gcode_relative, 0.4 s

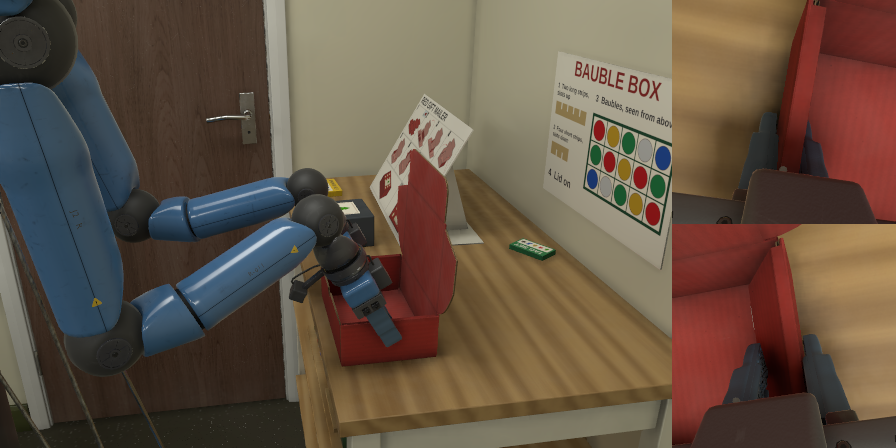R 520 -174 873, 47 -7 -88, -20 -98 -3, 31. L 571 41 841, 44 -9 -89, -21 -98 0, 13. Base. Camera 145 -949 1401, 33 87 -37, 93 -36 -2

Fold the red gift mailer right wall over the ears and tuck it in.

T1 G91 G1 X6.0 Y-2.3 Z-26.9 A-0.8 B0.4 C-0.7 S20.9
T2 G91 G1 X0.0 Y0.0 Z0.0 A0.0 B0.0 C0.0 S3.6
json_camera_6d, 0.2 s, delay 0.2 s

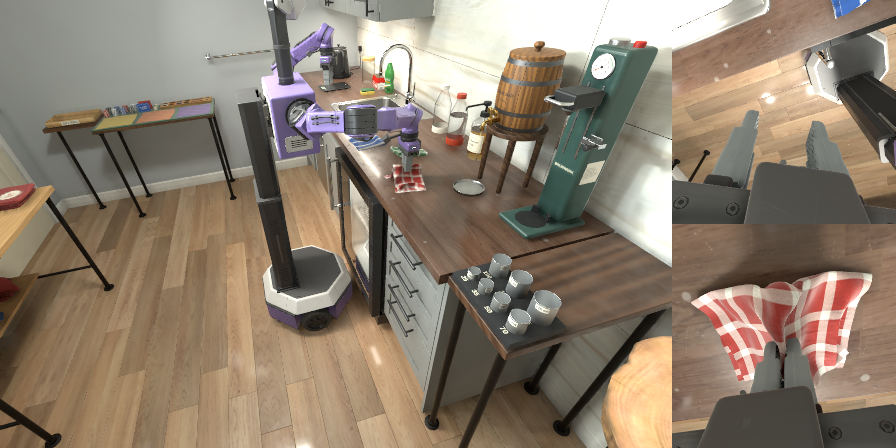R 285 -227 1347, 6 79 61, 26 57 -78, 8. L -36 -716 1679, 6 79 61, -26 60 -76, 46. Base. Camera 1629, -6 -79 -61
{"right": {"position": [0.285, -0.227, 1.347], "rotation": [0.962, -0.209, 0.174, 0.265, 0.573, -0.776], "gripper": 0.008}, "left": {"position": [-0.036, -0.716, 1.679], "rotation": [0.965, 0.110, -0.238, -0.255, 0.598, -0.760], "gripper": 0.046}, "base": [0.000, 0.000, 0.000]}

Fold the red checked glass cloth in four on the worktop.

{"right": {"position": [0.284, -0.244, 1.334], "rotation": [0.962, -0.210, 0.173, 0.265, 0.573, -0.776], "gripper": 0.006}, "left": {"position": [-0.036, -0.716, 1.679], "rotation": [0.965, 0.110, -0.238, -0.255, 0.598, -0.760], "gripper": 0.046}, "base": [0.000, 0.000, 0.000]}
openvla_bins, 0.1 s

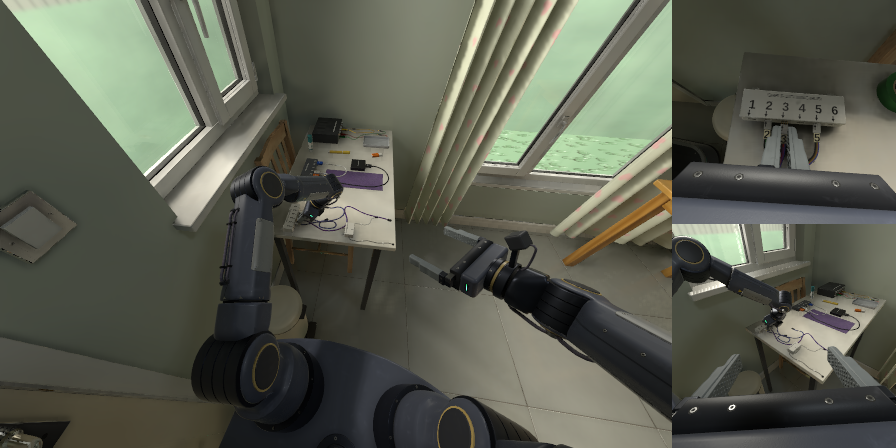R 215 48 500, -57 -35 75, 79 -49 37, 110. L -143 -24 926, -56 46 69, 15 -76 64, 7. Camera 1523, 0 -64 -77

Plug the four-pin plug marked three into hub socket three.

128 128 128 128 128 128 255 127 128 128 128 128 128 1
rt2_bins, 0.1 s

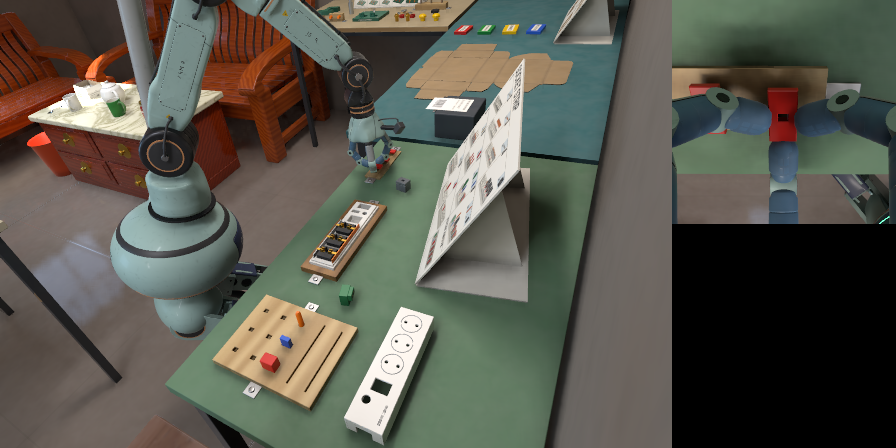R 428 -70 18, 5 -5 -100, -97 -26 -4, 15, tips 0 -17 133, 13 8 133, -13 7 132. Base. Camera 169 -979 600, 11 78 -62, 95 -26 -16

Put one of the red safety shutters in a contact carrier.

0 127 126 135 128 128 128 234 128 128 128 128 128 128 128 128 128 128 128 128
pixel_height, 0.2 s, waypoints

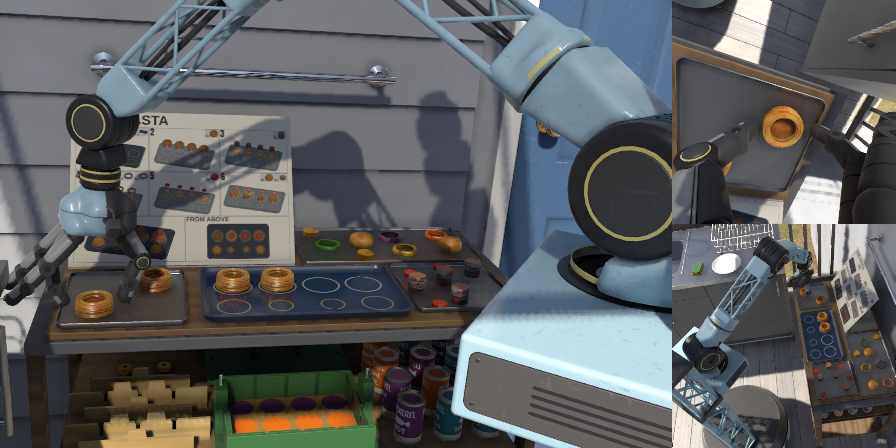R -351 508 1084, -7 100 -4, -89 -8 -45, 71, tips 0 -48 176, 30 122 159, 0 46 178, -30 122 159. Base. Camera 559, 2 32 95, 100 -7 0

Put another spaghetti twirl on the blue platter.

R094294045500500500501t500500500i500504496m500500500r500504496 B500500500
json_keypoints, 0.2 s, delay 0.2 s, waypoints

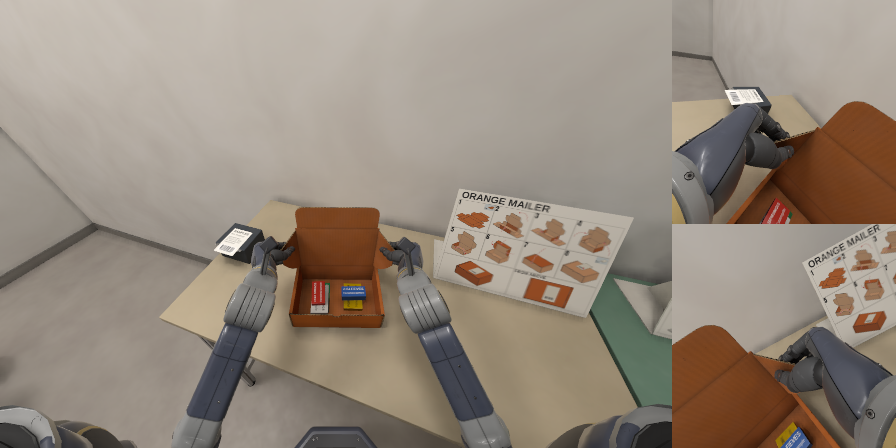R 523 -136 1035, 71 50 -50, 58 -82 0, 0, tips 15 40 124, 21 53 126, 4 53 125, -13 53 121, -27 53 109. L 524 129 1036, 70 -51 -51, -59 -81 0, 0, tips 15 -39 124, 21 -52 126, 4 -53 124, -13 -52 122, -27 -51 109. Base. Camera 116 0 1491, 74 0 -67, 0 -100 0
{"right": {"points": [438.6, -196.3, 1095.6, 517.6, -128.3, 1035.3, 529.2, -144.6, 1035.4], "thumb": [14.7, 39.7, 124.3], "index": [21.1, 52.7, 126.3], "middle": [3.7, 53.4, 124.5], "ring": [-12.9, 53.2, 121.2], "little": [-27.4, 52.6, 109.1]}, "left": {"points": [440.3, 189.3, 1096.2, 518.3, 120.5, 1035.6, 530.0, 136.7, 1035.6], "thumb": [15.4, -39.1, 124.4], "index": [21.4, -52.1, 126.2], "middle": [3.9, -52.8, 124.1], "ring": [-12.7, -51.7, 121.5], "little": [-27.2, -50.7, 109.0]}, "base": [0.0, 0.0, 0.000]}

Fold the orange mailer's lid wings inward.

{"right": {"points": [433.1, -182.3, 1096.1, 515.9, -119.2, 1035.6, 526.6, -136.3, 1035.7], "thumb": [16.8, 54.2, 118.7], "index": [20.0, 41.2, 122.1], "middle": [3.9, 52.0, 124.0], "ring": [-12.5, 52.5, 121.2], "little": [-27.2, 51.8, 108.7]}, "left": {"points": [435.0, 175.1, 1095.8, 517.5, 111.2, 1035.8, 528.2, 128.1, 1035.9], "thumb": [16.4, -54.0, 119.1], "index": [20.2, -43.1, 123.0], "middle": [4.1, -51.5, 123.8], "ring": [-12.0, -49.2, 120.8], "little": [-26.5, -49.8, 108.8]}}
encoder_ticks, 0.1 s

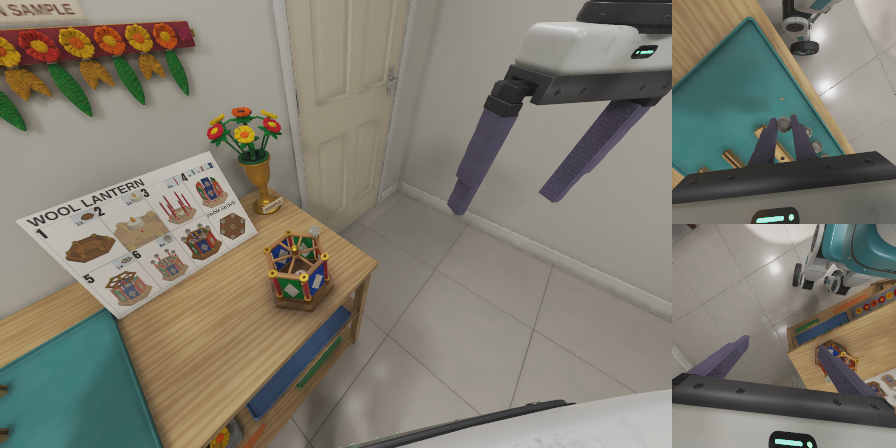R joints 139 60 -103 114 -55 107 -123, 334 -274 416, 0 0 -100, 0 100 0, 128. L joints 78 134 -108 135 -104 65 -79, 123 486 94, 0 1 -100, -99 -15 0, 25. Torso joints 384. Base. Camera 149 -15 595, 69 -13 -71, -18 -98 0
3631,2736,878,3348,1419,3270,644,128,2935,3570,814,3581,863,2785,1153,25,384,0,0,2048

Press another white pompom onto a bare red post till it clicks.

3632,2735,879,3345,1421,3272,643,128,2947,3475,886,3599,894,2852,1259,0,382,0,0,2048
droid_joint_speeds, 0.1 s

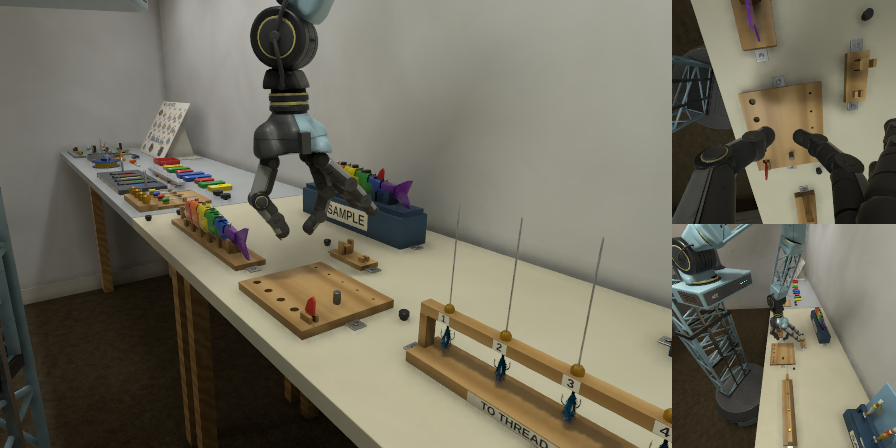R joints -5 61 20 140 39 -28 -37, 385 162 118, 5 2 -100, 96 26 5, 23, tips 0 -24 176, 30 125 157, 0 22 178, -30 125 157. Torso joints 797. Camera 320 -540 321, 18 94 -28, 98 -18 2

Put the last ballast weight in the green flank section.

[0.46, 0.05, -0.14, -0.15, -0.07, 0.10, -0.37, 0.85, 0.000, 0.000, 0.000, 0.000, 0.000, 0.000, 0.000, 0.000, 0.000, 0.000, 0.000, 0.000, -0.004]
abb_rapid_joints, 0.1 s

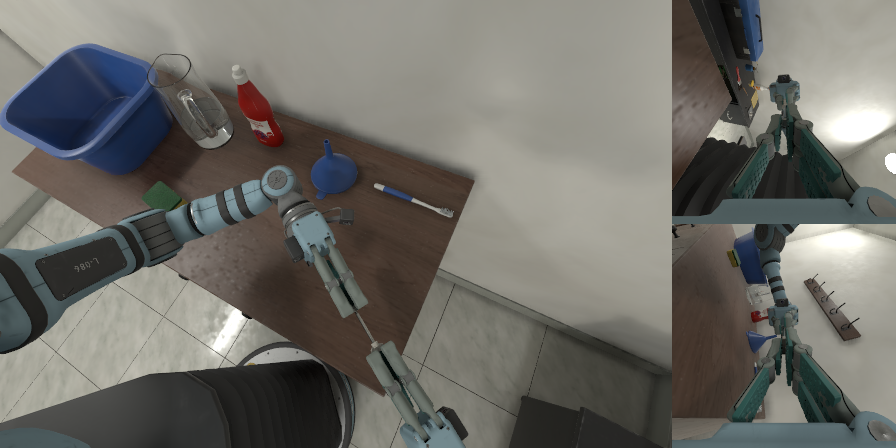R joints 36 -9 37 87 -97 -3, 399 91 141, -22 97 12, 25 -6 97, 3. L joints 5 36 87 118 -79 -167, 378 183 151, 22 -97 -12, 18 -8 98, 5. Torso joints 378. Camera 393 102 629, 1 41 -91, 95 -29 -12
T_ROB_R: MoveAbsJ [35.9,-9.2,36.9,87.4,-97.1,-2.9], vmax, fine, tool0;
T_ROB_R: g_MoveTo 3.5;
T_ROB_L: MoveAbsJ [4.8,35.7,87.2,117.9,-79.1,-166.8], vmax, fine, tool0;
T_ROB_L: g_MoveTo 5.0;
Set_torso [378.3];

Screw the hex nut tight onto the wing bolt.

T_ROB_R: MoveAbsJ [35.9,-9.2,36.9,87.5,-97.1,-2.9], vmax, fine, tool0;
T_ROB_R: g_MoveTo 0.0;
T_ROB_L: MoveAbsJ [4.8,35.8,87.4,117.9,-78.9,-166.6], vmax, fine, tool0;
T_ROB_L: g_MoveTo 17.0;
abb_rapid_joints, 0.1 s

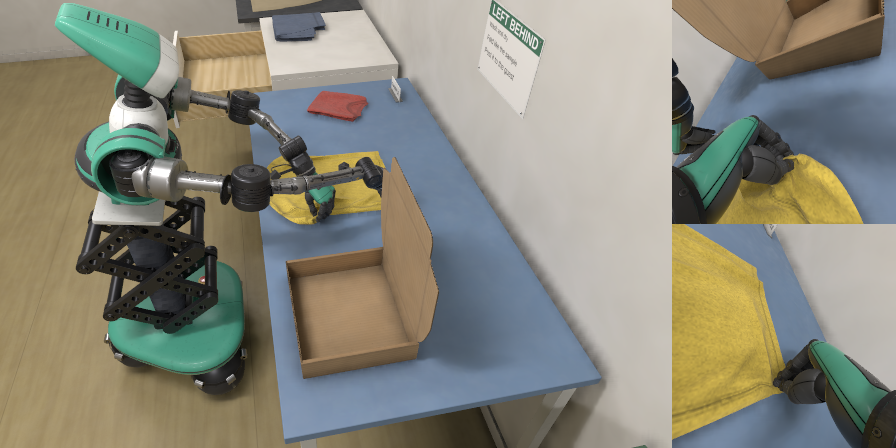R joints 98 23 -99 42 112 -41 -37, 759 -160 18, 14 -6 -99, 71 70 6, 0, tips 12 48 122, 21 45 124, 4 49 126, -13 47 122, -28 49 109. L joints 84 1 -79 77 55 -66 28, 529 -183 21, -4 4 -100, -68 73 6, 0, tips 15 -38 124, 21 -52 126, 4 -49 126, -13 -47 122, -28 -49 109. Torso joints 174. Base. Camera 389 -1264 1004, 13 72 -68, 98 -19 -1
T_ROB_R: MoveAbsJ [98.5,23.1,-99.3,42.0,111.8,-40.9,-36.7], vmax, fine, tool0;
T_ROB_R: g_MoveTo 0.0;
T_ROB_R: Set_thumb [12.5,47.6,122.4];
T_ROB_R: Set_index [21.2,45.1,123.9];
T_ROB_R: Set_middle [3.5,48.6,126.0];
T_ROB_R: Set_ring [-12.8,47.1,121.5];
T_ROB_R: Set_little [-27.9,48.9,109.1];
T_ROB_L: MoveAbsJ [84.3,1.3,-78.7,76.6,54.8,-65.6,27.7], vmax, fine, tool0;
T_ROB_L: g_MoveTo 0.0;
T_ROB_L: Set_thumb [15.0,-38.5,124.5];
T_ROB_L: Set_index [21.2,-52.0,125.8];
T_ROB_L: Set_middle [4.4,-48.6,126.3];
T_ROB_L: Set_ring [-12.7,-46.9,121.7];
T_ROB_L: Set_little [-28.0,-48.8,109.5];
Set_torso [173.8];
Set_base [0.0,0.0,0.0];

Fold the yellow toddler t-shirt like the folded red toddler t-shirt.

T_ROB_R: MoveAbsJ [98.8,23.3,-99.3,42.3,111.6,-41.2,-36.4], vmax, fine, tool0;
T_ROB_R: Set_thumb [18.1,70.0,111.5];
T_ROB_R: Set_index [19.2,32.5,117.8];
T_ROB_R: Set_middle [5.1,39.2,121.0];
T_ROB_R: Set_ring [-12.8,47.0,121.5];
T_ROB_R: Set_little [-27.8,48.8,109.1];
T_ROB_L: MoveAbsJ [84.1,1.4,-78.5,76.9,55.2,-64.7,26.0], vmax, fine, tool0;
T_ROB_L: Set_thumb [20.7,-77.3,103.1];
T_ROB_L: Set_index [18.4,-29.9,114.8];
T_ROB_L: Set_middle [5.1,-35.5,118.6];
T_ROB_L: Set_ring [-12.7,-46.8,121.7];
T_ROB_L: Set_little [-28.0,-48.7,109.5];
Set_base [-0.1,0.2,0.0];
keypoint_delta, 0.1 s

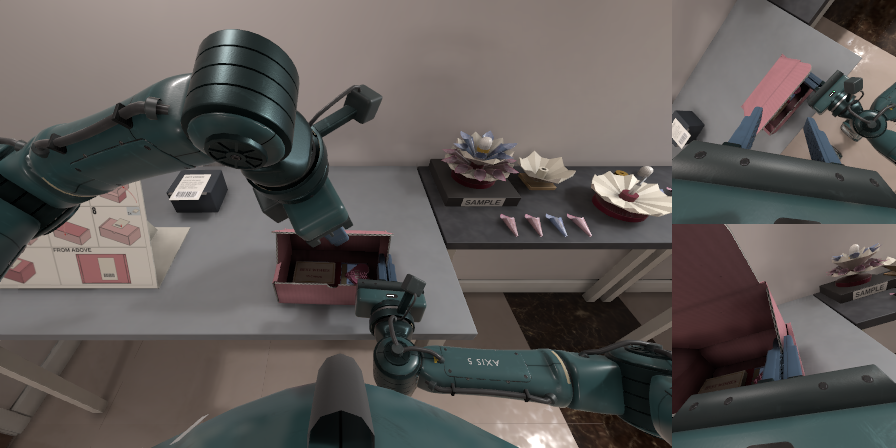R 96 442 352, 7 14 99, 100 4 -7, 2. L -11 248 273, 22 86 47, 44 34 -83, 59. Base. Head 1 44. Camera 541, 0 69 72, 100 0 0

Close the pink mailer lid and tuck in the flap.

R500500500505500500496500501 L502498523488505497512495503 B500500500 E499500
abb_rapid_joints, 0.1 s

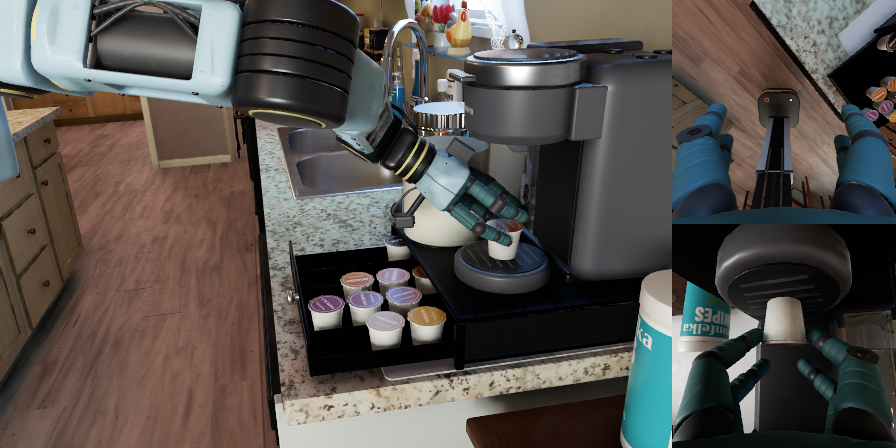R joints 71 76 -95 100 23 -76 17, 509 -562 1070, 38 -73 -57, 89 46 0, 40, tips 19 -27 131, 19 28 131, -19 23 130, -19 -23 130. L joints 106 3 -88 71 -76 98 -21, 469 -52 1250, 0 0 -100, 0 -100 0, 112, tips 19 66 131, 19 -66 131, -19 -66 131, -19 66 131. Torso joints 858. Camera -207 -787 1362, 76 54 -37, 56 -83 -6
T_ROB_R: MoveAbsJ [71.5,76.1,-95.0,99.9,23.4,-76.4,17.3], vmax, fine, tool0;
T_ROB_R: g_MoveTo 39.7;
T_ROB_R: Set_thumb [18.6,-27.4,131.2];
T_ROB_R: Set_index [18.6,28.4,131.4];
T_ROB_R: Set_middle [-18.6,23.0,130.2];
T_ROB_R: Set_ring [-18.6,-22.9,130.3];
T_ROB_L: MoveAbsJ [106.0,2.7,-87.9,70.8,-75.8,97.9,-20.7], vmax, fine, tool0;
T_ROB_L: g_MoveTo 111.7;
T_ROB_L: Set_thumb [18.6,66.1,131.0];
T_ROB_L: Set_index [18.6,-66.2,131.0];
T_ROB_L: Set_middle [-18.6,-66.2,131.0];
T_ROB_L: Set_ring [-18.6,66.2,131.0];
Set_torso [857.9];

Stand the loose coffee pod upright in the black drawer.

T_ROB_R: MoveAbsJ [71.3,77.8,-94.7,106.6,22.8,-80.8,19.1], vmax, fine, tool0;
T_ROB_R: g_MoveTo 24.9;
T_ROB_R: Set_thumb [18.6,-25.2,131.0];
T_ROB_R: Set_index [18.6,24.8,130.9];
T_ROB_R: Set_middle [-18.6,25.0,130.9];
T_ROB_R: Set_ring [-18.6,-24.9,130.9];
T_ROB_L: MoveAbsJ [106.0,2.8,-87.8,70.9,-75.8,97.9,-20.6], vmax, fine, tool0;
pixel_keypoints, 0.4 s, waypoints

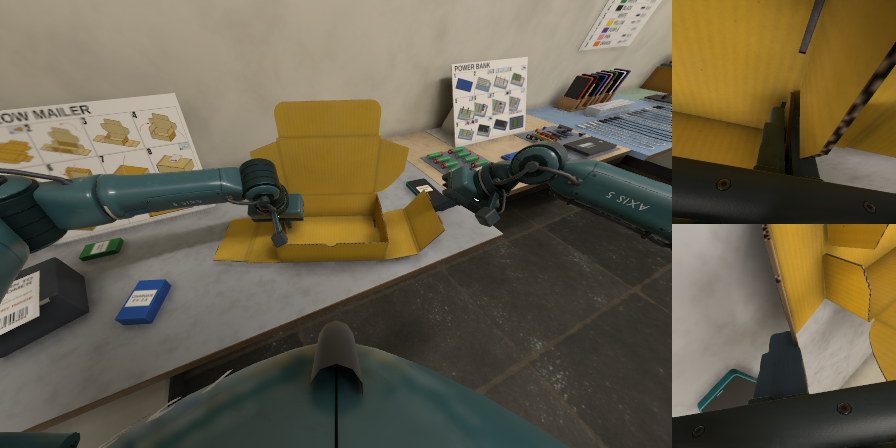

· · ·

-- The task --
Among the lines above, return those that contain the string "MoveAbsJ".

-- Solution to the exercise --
T_ROB_R: MoveAbsJ [35.9,-9.2,36.9,87.4,-97.1,-2.9], vmax, fine, tool0;
T_ROB_L: MoveAbsJ [4.8,35.7,87.2,117.9,-79.1,-166.8], vmax, fine, tool0;
T_ROB_R: MoveAbsJ [35.9,-9.2,36.9,87.5,-97.1,-2.9], vmax, fine, tool0;
T_ROB_L: MoveAbsJ [4.8,35.8,87.4,117.9,-78.9,-166.6], vmax, fine, tool0;
T_ROB_R: MoveAbsJ [98.5,23.1,-99.3,42.0,111.8,-40.9,-36.7], vmax, fine, tool0;
T_ROB_L: MoveAbsJ [84.3,1.3,-78.7,76.6,54.8,-65.6,27.7], vmax, fine, tool0;
T_ROB_R: MoveAbsJ [98.8,23.3,-99.3,42.3,111.6,-41.2,-36.4], vmax, fine, tool0;
T_ROB_L: MoveAbsJ [84.1,1.4,-78.5,76.9,55.2,-64.7,26.0], vmax, fine, tool0;
T_ROB_R: MoveAbsJ [71.5,76.1,-95.0,99.9,23.4,-76.4,17.3], vmax, fine, tool0;
T_ROB_L: MoveAbsJ [106.0,2.7,-87.9,70.8,-75.8,97.9,-20.7], vmax, fine, tool0;
T_ROB_R: MoveAbsJ [71.3,77.8,-94.7,106.6,22.8,-80.8,19.1], vmax, fine, tool0;
T_ROB_L: MoveAbsJ [106.0,2.8,-87.8,70.9,-75.8,97.9,-20.6], vmax, fine, tool0;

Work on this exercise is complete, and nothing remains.